Eine kleine Menschenmenge von vielleicht 15 Leuten hatte sich um das Schaufenster des Geschäfts versammelt und alle lauschten den schnellen Samba-Rhythmen.
Es war ein älterer Mann, vielleicht Anfang 60, der hinter den Trommeln saß und aussah, als hätte er nie im Leben etwas anderes getan als Schlagzeug gespielt. Seine Augen waren geschlossen. Der Mund zu einer seltsamen Grimasse verzogen die so gar nicht in den hektischen Stadtbetrieb passte. Sein Spiel schien ohne Überlegung direkt aus ihm heraus zu fließen.

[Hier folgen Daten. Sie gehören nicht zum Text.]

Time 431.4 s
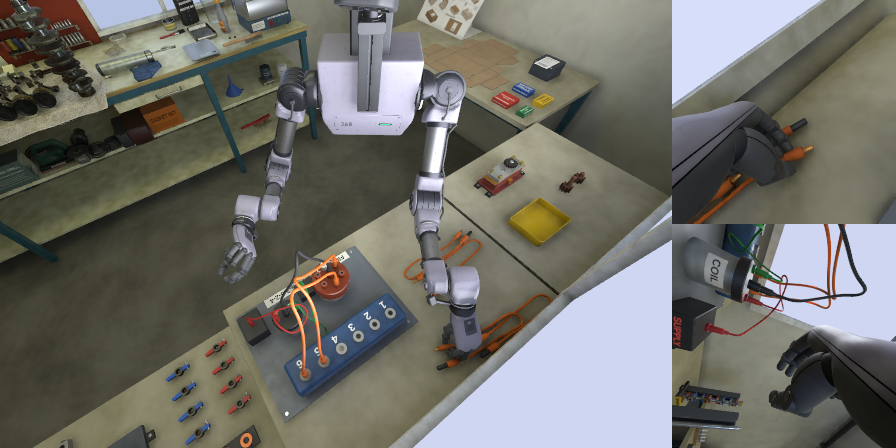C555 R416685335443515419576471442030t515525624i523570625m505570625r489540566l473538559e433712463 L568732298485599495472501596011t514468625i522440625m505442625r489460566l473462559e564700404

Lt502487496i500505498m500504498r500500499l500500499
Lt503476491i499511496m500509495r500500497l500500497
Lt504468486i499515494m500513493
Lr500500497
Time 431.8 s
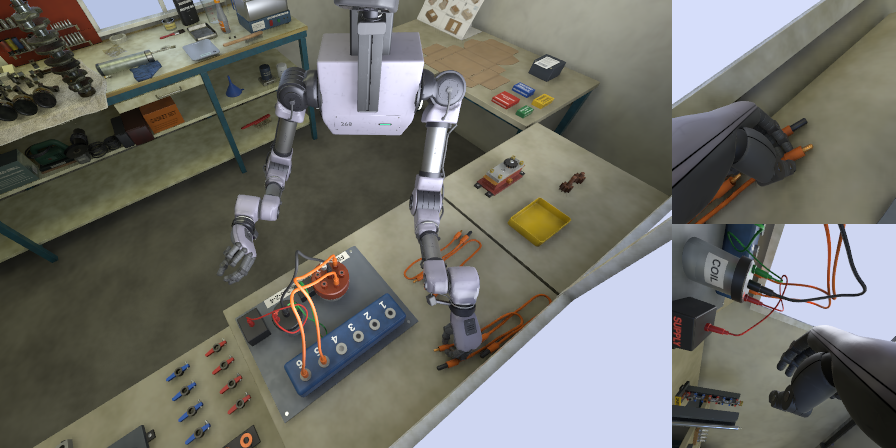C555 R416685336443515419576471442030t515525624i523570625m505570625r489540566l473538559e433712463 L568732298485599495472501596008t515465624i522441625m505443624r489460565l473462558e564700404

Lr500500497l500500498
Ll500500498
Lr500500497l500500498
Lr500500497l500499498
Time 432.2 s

Dionysos war perplex vor Ehrfurcht und Faszination. Er sah die anderen Menschen um ihn herum an. Alle hatten ein leichtes Lächeln auf dem Gesicht, schienen aber seltsam peinlich berührt von den Grimassen des Schlagzeugers, die im Sekundentakt wechselten. Der Rhythmus ging auf Dionysos Beine über. Er hatte das Gefühl nur er verstünde wirklich, was im Moment in diesem Musiker vor sich ging. Alle anderen waren nur unbeteiligte Zuschauer, die niemals das Geheimnis entschlüsseln, niemals das Band verstehen würden, dass zwischen ihm und dem Mann geknüpft war. Ganz intuitiv begann er mit Kopf und rechtem Fuß mit zu wippen.
Xenia lächelte ihn an. „Wir wollen noch schnell rüber auf die andere Straßenseite in den Supermarkt und Milch holen. Wenn du magst, darfst du hier bleiben und zuhören bis wir wieder da sind.“
„… will ich!“
„Also gut. Aber sei brav lauf nicht weg.“
Sie gab ihrem Sohn noch einen Kuss auf die Wange den Dionysos jedoch gar nicht mehr wirklich spürte. Er hielt sich noch im Zaum bis seine Mutter außer Sichtweite war, dann begannen seine Bewegungen heftiger zu werden und sein ganzer Körper folgte den Trommeln.
Wie der Schlagzeuger schloss er die Augen. Er bewegte sich schnell nach vorne und nach hinten, nach rechts und links. Langsam entwickelte sich eine Art Tanz. Die anderen Zuschauer, die nun schon mehr auf Dionysos als auf den Schlagzeuger starrten, hatte er verdrängt und vergessen. Er nahm nicht einmal war, dass man ihn bereits auslachte. Wild sprang er im Takt umher, vergessend dass er in Tartaros war, dass seine Mutter ihn gleich sehen würde, dass es „sich nicht gehörte“, was er gerade tat, ja überhaupt, dass es einen Dionysos gab.
„Wo sind denn seine Eltern?“, fragte einer der Passanten.
„So wie der ausrastet liegen sie wahrscheinlich aufm Sofa und saufen. Hehe … trinken einen auf ihren Geldgeber … den Steuerzahler … hehe …“, antwortete ein anderer.